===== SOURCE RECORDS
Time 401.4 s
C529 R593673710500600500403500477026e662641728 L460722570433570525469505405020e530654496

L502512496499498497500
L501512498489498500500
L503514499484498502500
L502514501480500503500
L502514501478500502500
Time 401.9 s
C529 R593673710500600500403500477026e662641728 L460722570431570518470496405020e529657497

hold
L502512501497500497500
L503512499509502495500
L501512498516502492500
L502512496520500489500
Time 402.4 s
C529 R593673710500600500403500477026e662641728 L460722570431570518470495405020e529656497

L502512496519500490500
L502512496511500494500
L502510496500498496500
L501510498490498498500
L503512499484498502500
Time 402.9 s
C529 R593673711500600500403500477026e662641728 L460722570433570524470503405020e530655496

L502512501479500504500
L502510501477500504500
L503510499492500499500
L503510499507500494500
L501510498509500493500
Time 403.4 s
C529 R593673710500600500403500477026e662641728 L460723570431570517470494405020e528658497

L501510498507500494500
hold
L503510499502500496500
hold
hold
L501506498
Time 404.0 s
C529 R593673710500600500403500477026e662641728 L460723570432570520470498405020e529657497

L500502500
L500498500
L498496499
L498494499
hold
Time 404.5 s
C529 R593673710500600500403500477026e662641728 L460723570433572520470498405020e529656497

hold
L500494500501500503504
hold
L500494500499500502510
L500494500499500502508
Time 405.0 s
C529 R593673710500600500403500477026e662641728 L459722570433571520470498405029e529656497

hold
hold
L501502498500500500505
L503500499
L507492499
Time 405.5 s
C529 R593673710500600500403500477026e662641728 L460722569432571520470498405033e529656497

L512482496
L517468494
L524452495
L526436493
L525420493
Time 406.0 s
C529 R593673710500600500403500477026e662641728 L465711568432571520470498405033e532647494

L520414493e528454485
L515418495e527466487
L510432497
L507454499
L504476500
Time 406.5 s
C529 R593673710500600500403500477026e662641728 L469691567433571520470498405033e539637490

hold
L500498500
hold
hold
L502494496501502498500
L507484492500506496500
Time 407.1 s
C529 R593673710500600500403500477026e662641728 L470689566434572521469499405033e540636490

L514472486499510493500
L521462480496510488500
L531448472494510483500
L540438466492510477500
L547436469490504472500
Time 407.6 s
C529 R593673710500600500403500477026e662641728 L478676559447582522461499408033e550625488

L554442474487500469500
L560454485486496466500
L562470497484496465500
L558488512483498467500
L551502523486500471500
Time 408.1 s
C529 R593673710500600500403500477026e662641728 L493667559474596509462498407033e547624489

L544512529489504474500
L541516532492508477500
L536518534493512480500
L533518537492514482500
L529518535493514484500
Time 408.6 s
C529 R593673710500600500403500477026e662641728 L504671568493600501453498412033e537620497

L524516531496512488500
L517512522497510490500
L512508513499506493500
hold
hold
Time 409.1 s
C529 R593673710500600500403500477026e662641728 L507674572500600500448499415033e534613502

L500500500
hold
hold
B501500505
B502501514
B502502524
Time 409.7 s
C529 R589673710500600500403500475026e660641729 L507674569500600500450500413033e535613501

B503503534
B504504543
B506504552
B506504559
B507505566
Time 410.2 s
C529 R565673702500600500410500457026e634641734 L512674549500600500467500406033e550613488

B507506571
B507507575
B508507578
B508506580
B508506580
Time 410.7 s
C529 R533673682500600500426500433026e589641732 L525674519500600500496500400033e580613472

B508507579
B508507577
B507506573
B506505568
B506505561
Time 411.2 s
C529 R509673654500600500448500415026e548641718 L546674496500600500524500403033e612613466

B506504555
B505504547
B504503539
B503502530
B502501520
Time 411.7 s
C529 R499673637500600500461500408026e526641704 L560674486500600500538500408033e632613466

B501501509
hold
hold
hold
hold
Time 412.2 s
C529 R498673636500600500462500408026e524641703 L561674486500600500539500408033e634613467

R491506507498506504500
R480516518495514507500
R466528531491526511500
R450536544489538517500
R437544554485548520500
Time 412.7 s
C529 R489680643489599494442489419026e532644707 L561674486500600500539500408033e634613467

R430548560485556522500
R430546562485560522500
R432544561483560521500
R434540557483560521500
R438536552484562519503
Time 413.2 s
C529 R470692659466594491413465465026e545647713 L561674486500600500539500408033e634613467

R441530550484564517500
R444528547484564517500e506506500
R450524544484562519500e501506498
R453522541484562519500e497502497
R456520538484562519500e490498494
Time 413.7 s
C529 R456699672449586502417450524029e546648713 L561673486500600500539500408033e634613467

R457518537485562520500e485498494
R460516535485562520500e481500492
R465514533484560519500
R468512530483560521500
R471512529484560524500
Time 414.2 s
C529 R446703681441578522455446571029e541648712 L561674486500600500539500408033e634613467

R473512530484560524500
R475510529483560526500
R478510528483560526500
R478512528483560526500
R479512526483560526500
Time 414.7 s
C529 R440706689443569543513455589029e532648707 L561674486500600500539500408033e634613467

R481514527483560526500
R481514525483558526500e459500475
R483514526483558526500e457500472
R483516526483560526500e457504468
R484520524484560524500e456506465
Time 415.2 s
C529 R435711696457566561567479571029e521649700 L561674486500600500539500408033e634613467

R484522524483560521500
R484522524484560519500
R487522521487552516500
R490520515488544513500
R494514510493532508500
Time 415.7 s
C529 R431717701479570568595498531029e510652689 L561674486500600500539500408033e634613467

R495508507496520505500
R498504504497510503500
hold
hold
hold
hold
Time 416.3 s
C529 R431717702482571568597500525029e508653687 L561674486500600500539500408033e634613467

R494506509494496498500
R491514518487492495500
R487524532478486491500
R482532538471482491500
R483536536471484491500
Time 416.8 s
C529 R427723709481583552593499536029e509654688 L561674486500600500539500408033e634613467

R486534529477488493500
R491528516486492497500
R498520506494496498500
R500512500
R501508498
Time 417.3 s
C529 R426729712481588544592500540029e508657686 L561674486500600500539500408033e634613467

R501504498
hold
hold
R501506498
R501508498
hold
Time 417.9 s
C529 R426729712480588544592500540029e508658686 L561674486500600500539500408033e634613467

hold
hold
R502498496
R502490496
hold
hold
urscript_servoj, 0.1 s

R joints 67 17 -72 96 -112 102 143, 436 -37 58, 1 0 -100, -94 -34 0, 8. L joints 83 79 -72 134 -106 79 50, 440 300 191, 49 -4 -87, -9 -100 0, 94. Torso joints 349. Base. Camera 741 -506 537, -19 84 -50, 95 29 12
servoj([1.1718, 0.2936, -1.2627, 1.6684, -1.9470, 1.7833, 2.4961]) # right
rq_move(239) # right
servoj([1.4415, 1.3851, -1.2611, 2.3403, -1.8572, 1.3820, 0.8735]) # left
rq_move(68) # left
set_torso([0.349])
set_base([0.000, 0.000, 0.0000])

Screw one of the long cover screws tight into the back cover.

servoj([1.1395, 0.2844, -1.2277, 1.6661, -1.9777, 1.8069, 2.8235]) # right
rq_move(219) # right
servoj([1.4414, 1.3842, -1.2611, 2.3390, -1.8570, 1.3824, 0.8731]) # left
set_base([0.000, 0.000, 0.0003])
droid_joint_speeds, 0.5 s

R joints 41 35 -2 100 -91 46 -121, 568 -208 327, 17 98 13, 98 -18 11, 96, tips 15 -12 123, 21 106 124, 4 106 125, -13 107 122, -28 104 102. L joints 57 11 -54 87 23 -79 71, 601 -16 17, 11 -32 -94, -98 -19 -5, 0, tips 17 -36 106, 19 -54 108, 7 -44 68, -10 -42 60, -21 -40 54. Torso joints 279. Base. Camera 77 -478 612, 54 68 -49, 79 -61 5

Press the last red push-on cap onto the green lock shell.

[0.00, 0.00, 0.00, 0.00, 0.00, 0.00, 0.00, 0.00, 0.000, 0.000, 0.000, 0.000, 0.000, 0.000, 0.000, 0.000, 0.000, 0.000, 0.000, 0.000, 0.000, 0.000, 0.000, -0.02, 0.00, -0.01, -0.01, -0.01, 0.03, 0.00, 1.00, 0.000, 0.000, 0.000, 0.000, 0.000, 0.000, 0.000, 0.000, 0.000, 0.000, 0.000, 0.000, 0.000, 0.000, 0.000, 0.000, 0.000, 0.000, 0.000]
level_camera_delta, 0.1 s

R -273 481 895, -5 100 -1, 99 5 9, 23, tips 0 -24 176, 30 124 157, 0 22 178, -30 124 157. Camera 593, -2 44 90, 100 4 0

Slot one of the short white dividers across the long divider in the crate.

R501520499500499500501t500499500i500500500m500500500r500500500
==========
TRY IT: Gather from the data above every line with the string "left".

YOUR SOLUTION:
servoj([1.4415, 1.3851, -1.2611, 2.3403, -1.8572, 1.3820, 0.8735]) # left
rq_move(68) # left
servoj([1.4414, 1.3842, -1.2611, 2.3390, -1.8570, 1.3824, 0.8731]) # left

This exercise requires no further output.